My kids didn’t grow up with extended family. And so they never experienced big Fourth of July picnics: baked beans and coleslaw and tubs of potato salad swarming with salmonella bacteria; coconut cake and burned-to-a-crisp burgers weighing down makeshift saw horse tables set up the night before under leafy oaks and maples. And they didn’t know about huge galvanized metal tubs with bottles of every kind of soda bobbing up and down in chunks of ice. Or sack races and scavenger hunts and whatever else most people do – or did – at those things.

But we did make memories just the same, grilling hot dogs, eating deviled eggs and s’mores under some scraggly Russian olive tree while our neighbors down the dirt road celebrated with tamales and enchiladas. By nightfall, all the kids were running around waving sparklers.

In New Mexico, schools let out in late May, long for before the Fourth rolls around. So for my kids, the holiday didn’t have the same punch that it did for me. I grew up back east, where schools let out in June and the last few days bordered on torture. The only movement of air was between the open windows and the transom over the door. You were lucky to feel anything except sweat trickling down your back. And then the last day arrived, always a half-day, along with the sayonara Dixie cup ice cream – half chocolate, half vanilla – and tiny wooden spade that left splinters in your tongue.

I didn’t even associate the Fourth of July with American Independence. Not until the fifth or sixth grade, anyway. What I did associate it with was my own independence. The Fourth of July holiday became my very own “end of school” party.

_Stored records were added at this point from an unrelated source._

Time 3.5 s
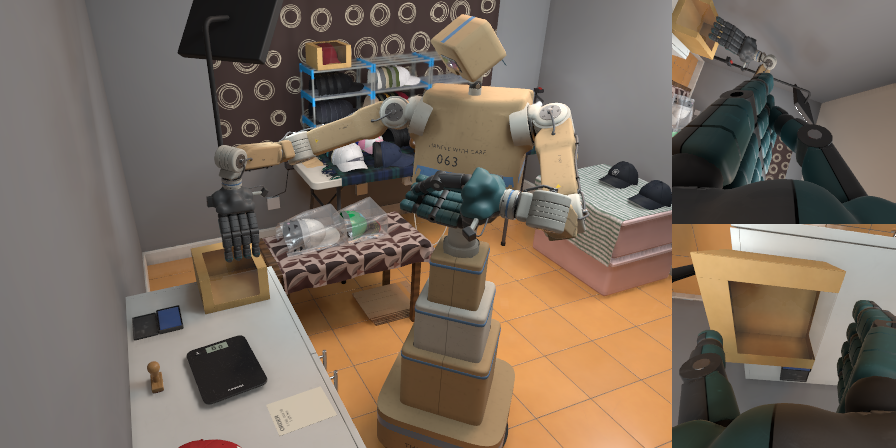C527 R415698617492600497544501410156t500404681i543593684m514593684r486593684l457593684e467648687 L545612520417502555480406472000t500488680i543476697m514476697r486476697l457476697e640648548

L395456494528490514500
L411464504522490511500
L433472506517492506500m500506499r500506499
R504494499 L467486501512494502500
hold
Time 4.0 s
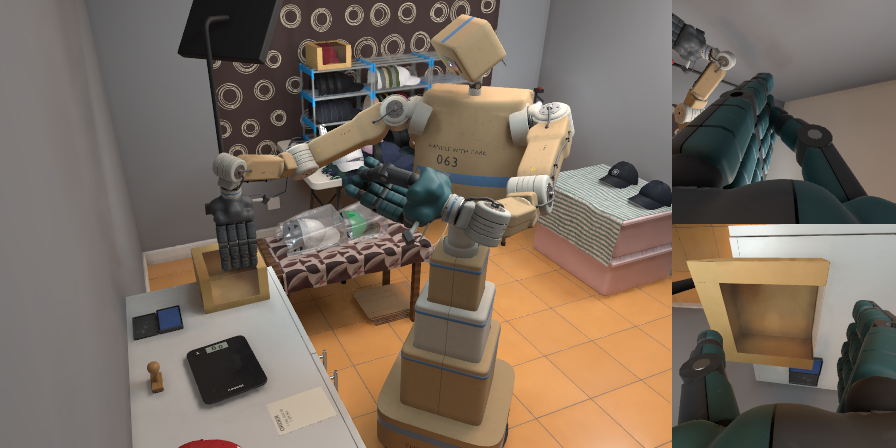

A few years ago I discovered my old report cards in a filing cabinet. The final comments were dated June 23 or 24, or even later, and announced the teacher into whose class I’d been promoted, giving me the rest of the summer to lament the prospect. But on the Fourth of July, it was suddenly summer, and there was no reason to think about history or math problems or homework until after Labor Day. And that was reason enough to celebrate.

Early on the morning of the Fourth, my father would take me to an ice factory called Arctic Circle, where he bought a few blocks of dry ice wrapped in butcher paper and set them in the trunk. The dry ice would keep the tub of sodas cold all afternoon.

He’d squeeze his lips into an impatient line and warn, “Don’t touch that! It’ll freeze your fingers right off.”

It’s one of the only memories I have of my father taking me anywhere, just him and me.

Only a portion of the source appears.